I spent 12 hours on a bed in a cubicle in A&E waiting for a bed on a ward, I was in screaming agony but luckily given pain relief.
No wonder the A&E wait is so long if beds are taken up for 12 hrs

Mynewnameis · 19/06/2024 09:46

I had flashbacks for a long time from my experience in a&e. I had appendicitis and there were no beds so I was stuck there 36 hours. I was being treated and on a drip but in a chair.

onanotherday · 19/06/2024 09:49

Neurodiversitydoctor · 19/06/2024 06:47

You all know what to do on the 4th of July ......

Yep!!

Interested in this thread?

Then you might like threads about this subject:

Abitorangelooking · 19/06/2024 09:51

PCcrisps · 19/06/2024 09:40

Why did the GP think A&E was the appropriate place to get pain relief?

The Gp wants them to be checked over. It’s unusual to give people certain medications to keep at home and self medicate without medical supervision. That said gps do, do it. I’m very rural so over the years there has been a bottle of liquid morphine in the cupboard for pain relief. Steroids for a croup prone child. Technically not to be taken without medical supervision so if necessary we’d call 111 and discuss with them/ the doctor and follow up with Gp asap.

PCcrisps · 19/06/2024 09:51

I can't accept there's nothing that can be done/no one else would do it better. There is just so much waste and inefficiency in the system.
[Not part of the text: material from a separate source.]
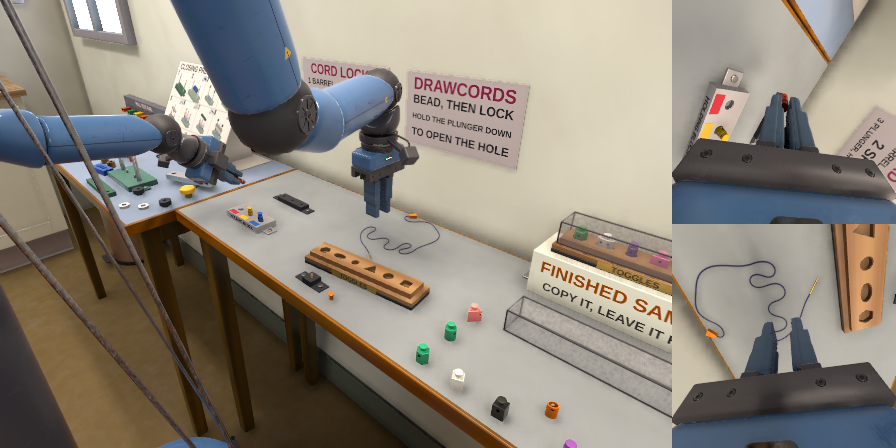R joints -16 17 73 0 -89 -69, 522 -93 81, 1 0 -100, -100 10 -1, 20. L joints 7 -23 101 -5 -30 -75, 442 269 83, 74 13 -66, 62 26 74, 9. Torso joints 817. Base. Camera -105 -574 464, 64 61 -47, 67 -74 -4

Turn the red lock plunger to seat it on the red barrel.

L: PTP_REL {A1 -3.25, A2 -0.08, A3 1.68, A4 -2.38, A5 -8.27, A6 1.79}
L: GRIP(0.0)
That may not be the whole issue, but it must be possible to improve things by dealing with that.

MotherOfGodWeeFella · 19/06/2024 09:58

@Wishingitwaswinter - you don't appear to have any medical backing for what you are saying. I am not an idiot, I know those with more serious medical complaints get seen first. I still have some pain. I was told to go to A&E after speaking too 111 who had a triage nurse from the urgent treatment centre (i.e. the hospital) ring me back.
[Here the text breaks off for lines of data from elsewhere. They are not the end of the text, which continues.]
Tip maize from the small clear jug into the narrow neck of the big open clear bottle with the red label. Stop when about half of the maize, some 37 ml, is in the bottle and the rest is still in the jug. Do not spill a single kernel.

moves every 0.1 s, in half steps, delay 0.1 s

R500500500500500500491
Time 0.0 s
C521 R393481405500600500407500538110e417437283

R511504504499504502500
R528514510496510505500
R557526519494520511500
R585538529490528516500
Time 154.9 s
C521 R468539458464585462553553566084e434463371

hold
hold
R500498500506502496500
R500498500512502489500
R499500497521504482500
@PCcrisps presumably because it was believed the poster's situation could worsen and the GP surgery wasn't the place to administer the pain relief needed?

OP posts:
Strawberryhero · 19/06/2024 09:58

PCcrisps · 19/06/2024 09:40

Why did the GP think A&E was the appropriate place to get pain relief?

The GP wanted me to go to A&E to investigate the cause of the pain - when I was admitted I had a blocked bile duct and infection. My GP didn’t want me to just mask the pain incase I needed antibiotics or a stone removing from my duct.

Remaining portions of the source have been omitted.